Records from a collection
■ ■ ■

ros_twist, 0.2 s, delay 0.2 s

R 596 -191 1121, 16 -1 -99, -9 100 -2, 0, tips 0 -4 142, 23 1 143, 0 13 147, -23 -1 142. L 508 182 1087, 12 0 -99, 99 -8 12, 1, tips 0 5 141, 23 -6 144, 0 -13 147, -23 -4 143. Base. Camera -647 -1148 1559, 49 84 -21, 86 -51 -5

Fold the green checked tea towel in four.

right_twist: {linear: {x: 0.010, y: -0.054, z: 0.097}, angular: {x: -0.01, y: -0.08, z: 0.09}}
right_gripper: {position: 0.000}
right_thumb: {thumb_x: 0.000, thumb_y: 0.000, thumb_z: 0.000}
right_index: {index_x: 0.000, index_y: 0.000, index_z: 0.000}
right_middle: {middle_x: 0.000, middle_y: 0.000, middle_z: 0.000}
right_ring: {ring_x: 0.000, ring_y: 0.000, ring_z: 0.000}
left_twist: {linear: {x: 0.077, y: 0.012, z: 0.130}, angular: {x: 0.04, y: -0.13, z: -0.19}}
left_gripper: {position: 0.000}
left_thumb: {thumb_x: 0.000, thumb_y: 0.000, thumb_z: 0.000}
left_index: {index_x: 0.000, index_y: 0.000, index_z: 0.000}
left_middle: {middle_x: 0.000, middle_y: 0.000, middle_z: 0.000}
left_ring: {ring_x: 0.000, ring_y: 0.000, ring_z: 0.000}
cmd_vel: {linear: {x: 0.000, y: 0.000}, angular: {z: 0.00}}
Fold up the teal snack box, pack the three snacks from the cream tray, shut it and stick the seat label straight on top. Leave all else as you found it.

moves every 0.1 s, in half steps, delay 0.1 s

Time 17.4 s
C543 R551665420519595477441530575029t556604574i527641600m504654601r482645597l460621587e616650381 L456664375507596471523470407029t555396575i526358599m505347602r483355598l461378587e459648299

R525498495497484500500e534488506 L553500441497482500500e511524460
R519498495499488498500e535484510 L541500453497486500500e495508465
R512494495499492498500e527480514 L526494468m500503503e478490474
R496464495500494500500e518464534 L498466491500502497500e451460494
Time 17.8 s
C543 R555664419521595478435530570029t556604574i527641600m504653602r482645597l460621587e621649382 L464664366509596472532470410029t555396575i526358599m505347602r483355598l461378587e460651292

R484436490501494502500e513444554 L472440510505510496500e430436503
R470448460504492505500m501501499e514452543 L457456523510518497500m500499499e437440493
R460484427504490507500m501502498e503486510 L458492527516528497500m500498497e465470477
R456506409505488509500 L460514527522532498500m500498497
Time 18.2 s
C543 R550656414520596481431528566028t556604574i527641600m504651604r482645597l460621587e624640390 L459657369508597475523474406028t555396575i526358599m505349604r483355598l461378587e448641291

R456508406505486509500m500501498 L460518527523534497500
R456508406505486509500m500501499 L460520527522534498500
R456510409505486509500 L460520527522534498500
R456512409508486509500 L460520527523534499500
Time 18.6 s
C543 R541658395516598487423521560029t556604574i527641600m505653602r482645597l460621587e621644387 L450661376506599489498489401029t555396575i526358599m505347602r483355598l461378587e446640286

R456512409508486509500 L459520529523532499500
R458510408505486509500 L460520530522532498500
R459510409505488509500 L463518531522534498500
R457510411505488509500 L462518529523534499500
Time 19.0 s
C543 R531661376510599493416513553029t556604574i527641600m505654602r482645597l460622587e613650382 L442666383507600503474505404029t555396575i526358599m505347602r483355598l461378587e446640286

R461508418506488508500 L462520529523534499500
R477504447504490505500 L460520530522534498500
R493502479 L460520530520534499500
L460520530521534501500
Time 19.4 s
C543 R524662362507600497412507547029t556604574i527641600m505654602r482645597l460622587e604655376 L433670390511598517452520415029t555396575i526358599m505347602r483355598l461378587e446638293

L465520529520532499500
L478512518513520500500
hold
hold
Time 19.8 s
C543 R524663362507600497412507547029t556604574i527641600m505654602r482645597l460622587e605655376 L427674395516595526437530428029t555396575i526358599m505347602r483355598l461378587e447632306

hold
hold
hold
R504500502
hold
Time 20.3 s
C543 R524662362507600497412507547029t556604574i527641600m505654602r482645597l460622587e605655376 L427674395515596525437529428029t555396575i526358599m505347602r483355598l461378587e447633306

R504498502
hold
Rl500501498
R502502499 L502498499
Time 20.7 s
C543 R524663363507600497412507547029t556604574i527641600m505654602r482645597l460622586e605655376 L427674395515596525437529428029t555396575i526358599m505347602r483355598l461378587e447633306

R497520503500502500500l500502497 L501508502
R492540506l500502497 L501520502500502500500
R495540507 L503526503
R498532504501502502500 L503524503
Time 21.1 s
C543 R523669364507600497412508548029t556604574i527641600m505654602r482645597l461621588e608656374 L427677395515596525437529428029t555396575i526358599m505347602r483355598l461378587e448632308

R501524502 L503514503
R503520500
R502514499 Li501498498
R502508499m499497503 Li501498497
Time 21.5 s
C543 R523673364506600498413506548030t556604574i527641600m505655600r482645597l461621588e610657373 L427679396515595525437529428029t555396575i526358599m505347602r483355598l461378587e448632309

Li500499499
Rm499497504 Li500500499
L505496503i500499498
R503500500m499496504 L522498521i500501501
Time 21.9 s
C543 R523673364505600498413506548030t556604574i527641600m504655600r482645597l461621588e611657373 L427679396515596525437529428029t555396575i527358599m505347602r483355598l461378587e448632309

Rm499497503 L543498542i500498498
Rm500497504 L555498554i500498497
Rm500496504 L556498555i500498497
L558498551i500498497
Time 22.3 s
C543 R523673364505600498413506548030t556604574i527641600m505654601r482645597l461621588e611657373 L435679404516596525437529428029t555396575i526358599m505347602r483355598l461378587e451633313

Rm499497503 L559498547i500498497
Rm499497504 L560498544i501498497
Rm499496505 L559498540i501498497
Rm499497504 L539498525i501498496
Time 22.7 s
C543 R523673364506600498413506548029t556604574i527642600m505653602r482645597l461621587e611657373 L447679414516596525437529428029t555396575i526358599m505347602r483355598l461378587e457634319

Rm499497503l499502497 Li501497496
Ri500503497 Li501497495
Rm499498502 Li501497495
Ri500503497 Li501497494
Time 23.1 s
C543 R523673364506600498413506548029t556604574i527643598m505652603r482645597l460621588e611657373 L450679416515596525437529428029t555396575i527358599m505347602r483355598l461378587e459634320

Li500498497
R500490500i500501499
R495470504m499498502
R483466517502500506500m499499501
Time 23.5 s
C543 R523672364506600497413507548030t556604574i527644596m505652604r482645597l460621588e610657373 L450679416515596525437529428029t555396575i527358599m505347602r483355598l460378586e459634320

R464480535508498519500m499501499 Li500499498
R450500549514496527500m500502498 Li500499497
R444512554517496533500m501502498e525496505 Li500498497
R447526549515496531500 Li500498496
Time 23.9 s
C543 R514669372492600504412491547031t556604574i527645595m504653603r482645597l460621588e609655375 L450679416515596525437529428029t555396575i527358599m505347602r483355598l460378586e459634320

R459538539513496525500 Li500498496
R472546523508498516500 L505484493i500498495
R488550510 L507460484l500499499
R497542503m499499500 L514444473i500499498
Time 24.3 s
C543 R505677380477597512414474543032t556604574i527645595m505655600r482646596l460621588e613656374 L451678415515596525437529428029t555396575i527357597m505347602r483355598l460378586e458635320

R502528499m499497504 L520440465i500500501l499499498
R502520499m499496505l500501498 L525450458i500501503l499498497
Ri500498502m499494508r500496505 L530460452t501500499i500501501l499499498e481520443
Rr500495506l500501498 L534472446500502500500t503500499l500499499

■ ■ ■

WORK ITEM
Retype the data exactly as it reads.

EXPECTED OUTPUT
ros_twist, 0.2 s, delay 0.2 s

R 596 -191 1121, 16 -1 -99, -9 100 -2, 0, tips 0 -4 142, 23 1 143, 0 13 147, -23 -1 142. L 508 182 1087, 12 0 -99, 99 -8 12, 1, tips 0 5 141, 23 -6 144, 0 -13 147, -23 -4 143. Base. Camera -647 -1148 1559, 49 84 -21, 86 -51 -5

Fold the green checked tea towel in four.

right_twist: {linear: {x: 0.010, y: -0.054, z: 0.097}, angular: {x: -0.01, y: -0.08, z: 0.09}}
right_gripper: {position: 0.000}
right_thumb: {thumb_x: 0.000, thumb_y: 0.000, thumb_z: 0.000}
right_index: {index_x: 0.000, index_y: 0.000, index_z: 0.000}
right_middle: {middle_x: 0.000, middle_y: 0.000, middle_z: 0.000}
right_ring: {ring_x: 0.000, ring_y: 0.000, ring_z: 0.000}
left_twist: {linear: {x: 0.077, y: 0.012, z: 0.130}, angular: {x: 0.04, y: -0.13, z: -0.19}}
left_gripper: {position: 0.000}
left_thumb: {thumb_x: 0.000, thumb_y: 0.000, thumb_z: 0.000}
left_index: {index_x: 0.000, index_y: 0.000, index_z: 0.000}
left_middle: {middle_x: 0.000, middle_y: 0.000, middle_z: 0.000}
left_ring: {ring_x: 0.000, ring_y: 0.000, ring_z: 0.000}
cmd_vel: {linear: {x: 0.000, y: 0.000}, angular: {z: 0.00}}
Fold up the teal snack box, pack the three snacks from the cream tray, shut it and stick the seat label straight on top. Leave all else as you found it.

moves every 0.1 s, in half steps, delay 0.1 s

Time 17.4 s
C543 R551665420519595477441530575029t556604574i527641600m504654601r482645597l460621587e616650381 L456664375507596471523470407029t555396575i526358599m505347602r483355598l461378587e459648299

R525498495497484500500e534488506 L553500441497482500500e511524460
R519498495499488498500e535484510 L541500453497486500500e495508465
R512494495499492498500e527480514 L526494468m500503503e478490474
R496464495500494500500e518464534 L498466491500502497500e451460494
Time 17.8 s
C543 R555664419521595478435530570029t556604574i527641600m504653602r482645597l460621587e621649382 L464664366509596472532470410029t555396575i526358599m505347602r483355598l461378587e460651292

R484436490501494502500e513444554 L472440510505510496500e430436503
R470448460504492505500m501501499e514452543 L457456523510518497500m500499499e437440493
R460484427504490507500m501502498e503486510 L458492527516528497500m500498497e465470477
R456506409505488509500 L460514527522532498500m500498497
Time 18.2 s
C543 R550656414520596481431528566028t556604574i527641600m504651604r482645597l460621587e624640390 L459657369508597475523474406028t555396575i526358599m505349604r483355598l461378587e448641291

R456508406505486509500m500501498 L460518527523534497500
R456508406505486509500m500501499 L460520527522534498500
R456510409505486509500 L460520527522534498500
R456512409508486509500 L460520527523534499500
Time 18.6 s
C543 R541658395516598487423521560029t556604574i527641600m505653602r482645597l460621587e621644387 L450661376506599489498489401029t555396575i526358599m505347602r483355598l461378587e446640286

R456512409508486509500 L459520529523532499500
R458510408505486509500 L460520530522532498500
R459510409505488509500 L463518531522534498500
R457510411505488509500 L462518529523534499500
Time 19.0 s
C543 R531661376510599493416513553029t556604574i527641600m505654602r482645597l460622587e613650382 L442666383507600503474505404029t555396575i526358599m505347602r483355598l461378587e446640286

R461508418506488508500 L462520529523534499500
R477504447504490505500 L460520530522534498500
R493502479 L460520530520534499500
L460520530521534501500
Time 19.4 s
C543 R524662362507600497412507547029t556604574i527641600m505654602r482645597l460622587e604655376 L433670390511598517452520415029t555396575i526358599m505347602r483355598l461378587e446638293

L465520529520532499500
L478512518513520500500
hold
hold
Time 19.8 s
C543 R524663362507600497412507547029t556604574i527641600m505654602r482645597l460622587e605655376 L427674395516595526437530428029t555396575i526358599m505347602r483355598l461378587e447632306

hold
hold
hold
R504500502
hold
Time 20.3 s
C543 R524662362507600497412507547029t556604574i527641600m505654602r482645597l460622587e605655376 L427674395515596525437529428029t555396575i526358599m505347602r483355598l461378587e447633306

R504498502
hold
Rl500501498
R502502499 L502498499
Time 20.7 s
C543 R524663363507600497412507547029t556604574i527641600m505654602r482645597l460622586e605655376 L427674395515596525437529428029t555396575i526358599m505347602r483355598l461378587e447633306

R497520503500502500500l500502497 L501508502
R492540506l500502497 L501520502500502500500
R495540507 L503526503
R498532504501502502500 L503524503
Time 21.1 s
C543 R523669364507600497412508548029t556604574i527641600m505654602r482645597l461621588e608656374 L427677395515596525437529428029t555396575i526358599m505347602r483355598l461378587e448632308

R501524502 L503514503
R503520500
R502514499 Li501498498
R502508499m499497503 Li501498497
Time 21.5 s
C543 R523673364506600498413506548030t556604574i527641600m505655600r482645597l461621588e610657373 L427679396515595525437529428029t555396575i526358599m505347602r483355598l461378587e448632309

Li500499499
Rm499497504 Li500500499
L505496503i500499498
R503500500m499496504 L522498521i500501501
Time 21.9 s
C543 R523673364505600498413506548030t556604574i527641600m504655600r482645597l461621588e611657373 L427679396515596525437529428029t555396575i527358599m505347602r483355598l461378587e448632309

Rm499497503 L543498542i500498498
Rm500497504 L555498554i500498497
Rm500496504 L556498555i500498497
L558498551i500498497
Time 22.3 s
C543 R523673364505600498413506548030t556604574i527641600m505654601r482645597l461621588e611657373 L435679404516596525437529428029t555396575i526358599m505347602r483355598l461378587e451633313

Rm499497503 L559498547i500498497
Rm499497504 L560498544i501498497
Rm499496505 L559498540i501498497
Rm499497504 L539498525i501498496
Time 22.7 s
C543 R523673364506600498413506548029t556604574i527642600m505653602r482645597l461621587e611657373 L447679414516596525437529428029t555396575i526358599m505347602r483355598l461378587e457634319

Rm499497503l499502497 Li501497496
Ri500503497 Li501497495
Rm499498502 Li501497495
Ri500503497 Li501497494
Time 23.1 s
C543 R523673364506600498413506548029t556604574i527643598m505652603r482645597l460621588e611657373 L450679416515596525437529428029t555396575i527358599m505347602r483355598l461378587e459634320

Li500498497
R500490500i500501499
R495470504m499498502
R483466517502500506500m499499501
Time 23.5 s
C543 R523672364506600497413507548030t556604574i527644596m505652604r482645597l460621588e610657373 L450679416515596525437529428029t555396575i527358599m505347602r483355598l460378586e459634320

R464480535508498519500m499501499 Li500499498
R450500549514496527500m500502498 Li500499497
R444512554517496533500m501502498e525496505 Li500498497
R447526549515496531500 Li500498496
Time 23.9 s
C543 R514669372492600504412491547031t556604574i527645595m504653603r482645597l460621588e609655375 L450679416515596525437529428029t555396575i527358599m505347602r483355598l460378586e459634320

R459538539513496525500 Li500498496
R472546523508498516500 L505484493i500498495
R488550510 L507460484l500499499
R497542503m499499500 L514444473i500499498
Time 24.3 s
C543 R505677380477597512414474543032t556604574i527645595m505655600r482646596l460621588e613656374 L451678415515596525437529428029t555396575i527357597m505347602r483355598l460378586e458635320

R502528499m499497504 L520440465i500500501l499499498
R502520499m499496505l500501498 L525450458i500501503l499498497
Ri500498502m499494508r500496505 L530460452t501500499i500501501l499499498e481520443
Rr500495506l500501498 L534472446500502500500t503500499l500499499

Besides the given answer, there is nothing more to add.